The reason we don’t want to submit is because we don’t like to suffer. As long as we are submitting to someone or something that has us do/be what we want, we feel fine about it. But when we suffer as a consequence of submitting, we want out of it. Little do we realize that suffering itself is also a key element in God’s intentions in our life.

The world sees suffering as only bad, a thing to be avoided. In spiritual matters, however, suffering can be the crucible of character transformation and development.

That is why chapter four begins with the peculiar-seeming encouragement:

“Therefore, since Christ has suffered in the flesh, arm yourselves also with the same purpose…” 1 Peter 4:1

Of course, not all suffering is good; we can suffer because of our own sin, and that is not a testimony to the world, nor is it something God can utilize for His purposes. But if we suffer because we have chosen to trust in God, then the sorrow and pain act as catalysts for tremendous spiritual growth.

The Theme Verse of 1 Peter

“Therefore, let those also who suffer according to the will of God entrust their souls to a faithful Creator in doing what is right.” 1 Peter 4:19

CHAPTER 5

• In the Kingdom, suffering gets translated into future glory (brightness, substance)—see Philippians 2:1-11. Spiritual leadership, therefore, is more about suffering than about privilege.

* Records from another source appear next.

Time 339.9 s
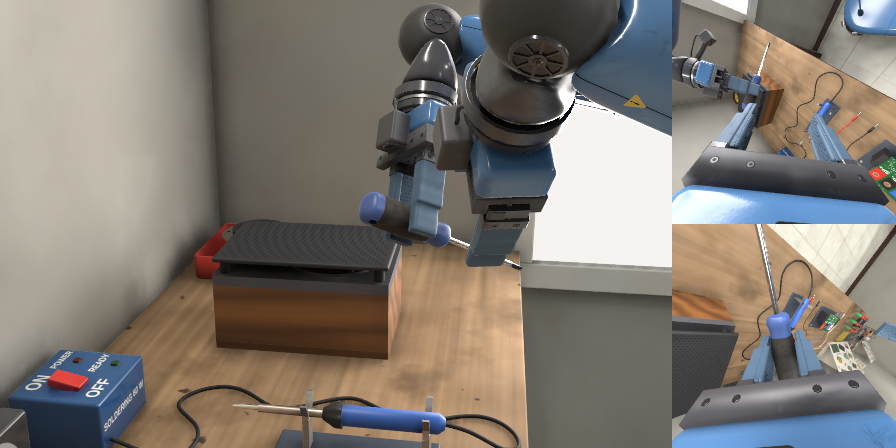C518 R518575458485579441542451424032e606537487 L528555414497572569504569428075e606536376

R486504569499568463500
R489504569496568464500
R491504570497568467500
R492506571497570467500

Rather than exacting a price from those we lead, we must pay the price of suffering for their sakes (1 Peter 5:1-3).

• The issues of true spirituality are mostly invisible to others. Just as Jesus suffered without much recognition or immediate benefit, we will lead the way for others through our sufferings and sorrows. Only later will the fruit of our pain be made known by God (1 Peter 5: 4).

• The essence of humility is not taking matters into our own hands. By believing that God has everything under control—that He is forcing all things to work together for good (Romans 8:28)—we allow Him to lift us up out of what we have been under and up into what He wants us to be over (1 Peter 5:5-7).

• We are the most vulnerable to spiritual assault and deception when we are in seasons of suffering (1 Peter 5:8-9; see also Genesis 4:6-7).

• Suffering has a purpose! What seemingly makes us weak actually makes us incredibly strong (1 Peter 5:10)!